Où sont les médecins francophones de Windsor?

Des macarons sont disponibles pour les spécialistes de la santé francophones ou capables de s'exprimer en français. (Crédit image: Maxime Delaquis)

WINDSOR – La déclaration avait de quoi surprendre : lors d’un événement public, l’an dernier, un citoyen a affirmé qu’un ou deux médecins seulement étaient capables de servir en français la dizaine de milliers de francophones de la grande région de Windsor. Dans leur quête pour trouver la vérité, des acteurs francophones qui travaillent à augmenter les services en français ont fait d’autres découvertes surprenantes.

ÉTIENNE FORTIN-GAUTHIER
efgauthier@tfo.org | @etiennefg

Le hasard et le bouche-à-oreille : voilà sur quoi doivent dépendre les Franco-Ontariens de la grande région de Windsor quand vient le temps de trouver un médecin capable de s’exprimer en français, s’attriste Jacques Kenny.  Il est directeur général de l’Entité 1, une organisation qui veille à sensibiliser le système de la santé du Sud-Ouest de la province aux besoins de Franco-Ontariens.

Il s’étonne encore de recevoir de nombreux témoignages de gens qui racontent comment ils ont trouvé leur spécialiste de la santé capable de parler français.

Jacques Kenny, directeur de l’Entité de planification des services de santé en français Érié St.Clair/Sud-Ouest. Crédit image : Maxime Delaquis

« Un collègue est allé à l’hôpital. Il s’est mis à parler en français avec sa conjointe. Le médecin l’a entendu et il a commencé à leur parler en français. Mais jamais on ne leur avait offert des services en français, jamais ce médecin ne s’était affiché comme capable de parler français », déplore M. Kenny. Il partage une autre histoire où il a réussi à trouver à une femme un gynécologue s’exprimant en français, mais uniquement après avoir fait des appels dans son réseau d’amis et de collègues.

Son organisation estime qu’il est inacceptable qu’en 2018, les Franco-Ontariens doivent encore miser sur le bouche-à-oreille pour se trouver un spécialiste de la santé qui peut les aider. Surtout lorsqu’on est fragile, il est nécessaire de se faire soigner dans sa langue, insiste M. Kenny.

Un nouveau répertoire pour les francophones

L’Entité de planification de la santé qu’il dirige a décidé de développer un répertoire des médecins, spécialistes et infirmières spécialisées capables de s’exprimer en français.

Mais son organisme s’est heurté à un autre obstacle : les données langagières de l’Ordre des médecins et chirurgiens de l’Ontario (OMCO) ne sont pas valides, selon Jacques Kenny.


« Le site web de l’Ordre indique les langues parlées par chaque médecin. Mais on a testé ces données et on a réalisé que non, ce n’était pas nécessairement vrai. On a dû repenser complètement notre stratégie pour bâtir notre répertoire » – Jacques Kenny


Dorénavant, une employée de son organisme appelle un à un chaque spécialiste de la santé pour vérifier leur capacité à parler en français. « Les noms que l’on va donner aux citoyens de la grande région de Windsor, on veut s’assurer qu’ils seront basés sur des informations fiables », dit-il.

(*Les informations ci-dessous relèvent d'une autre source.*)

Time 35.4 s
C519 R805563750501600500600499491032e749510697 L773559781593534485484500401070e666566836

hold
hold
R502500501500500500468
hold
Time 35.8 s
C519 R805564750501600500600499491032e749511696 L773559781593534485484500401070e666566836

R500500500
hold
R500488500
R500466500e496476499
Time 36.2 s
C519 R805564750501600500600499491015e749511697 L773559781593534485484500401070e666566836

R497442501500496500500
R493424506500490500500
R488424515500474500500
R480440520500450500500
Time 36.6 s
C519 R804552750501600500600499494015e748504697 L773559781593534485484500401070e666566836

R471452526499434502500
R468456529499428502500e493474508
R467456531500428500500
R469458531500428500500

Il estime que la base de données devrait pouvoir être lancée d’ici la prochaine année. Et il y aura plus qu’un ou deux médecins capables de parler français dans le répertoire. « Il y en a plus que l’on pensait! », se réjouit M. Kenny.

Distribution de macarons

Un autre travail doit cependant être fait auprès des professionnels de la santé. Il faut les encourager à afficher leur connaissance du français, selon M. Kenny. Il distribue d’ailleurs dans la région des macarons qui indiquent que la personne qui le porte parle le français.

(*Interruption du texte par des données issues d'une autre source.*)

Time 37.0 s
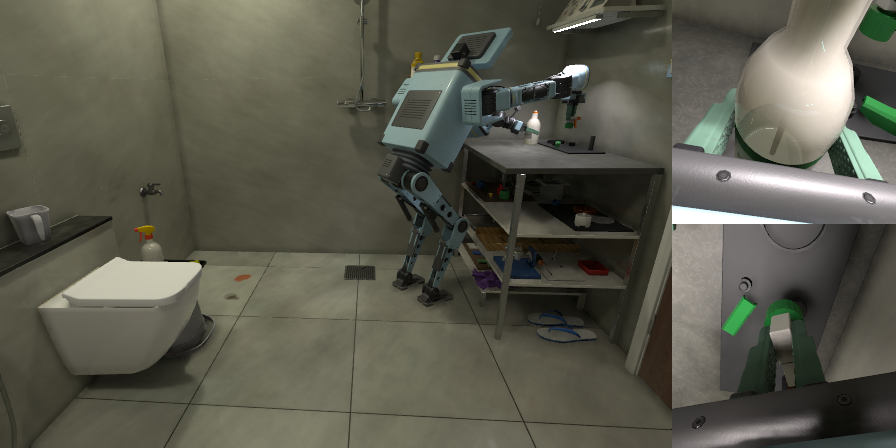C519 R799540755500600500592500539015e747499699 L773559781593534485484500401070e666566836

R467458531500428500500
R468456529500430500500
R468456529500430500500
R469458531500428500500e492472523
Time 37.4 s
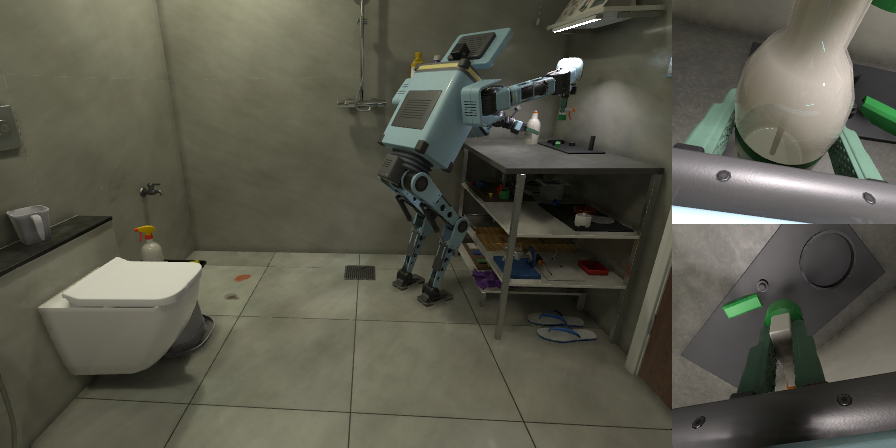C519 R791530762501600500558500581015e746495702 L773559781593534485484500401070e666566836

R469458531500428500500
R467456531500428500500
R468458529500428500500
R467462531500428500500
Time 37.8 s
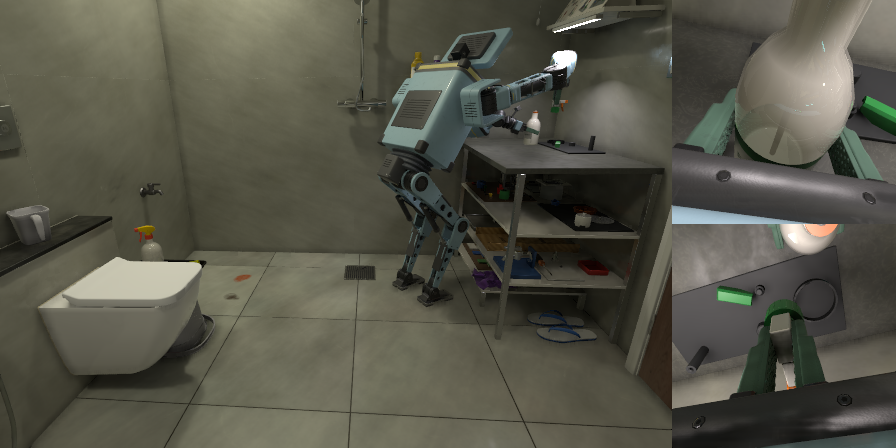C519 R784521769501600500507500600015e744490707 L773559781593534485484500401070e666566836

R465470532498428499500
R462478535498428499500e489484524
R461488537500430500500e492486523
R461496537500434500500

La sensibilisation doit cependant aller encore plus loin, selon lui.

« Il faut les conscientiser afin qu’ils se sentent à l’aise. Certains nous disent que leur français n’est pas à la hauteur ou qu’ils n’ont pas la bonne terminologie en français. Mais les patients veulent d’abord quelqu’un qui peut les rassurer dans leur langue. Avec la pratique, ils peuvent s’améliorer, mais ils doivent commencer à quelque part », souligne Jacques Kenny.

Des initiatives similaires sont menées ailleurs dans la province, alors que d’autres régions souffrent d’un manque de données sur l’existence ou non de ressources dans la langue de Molière.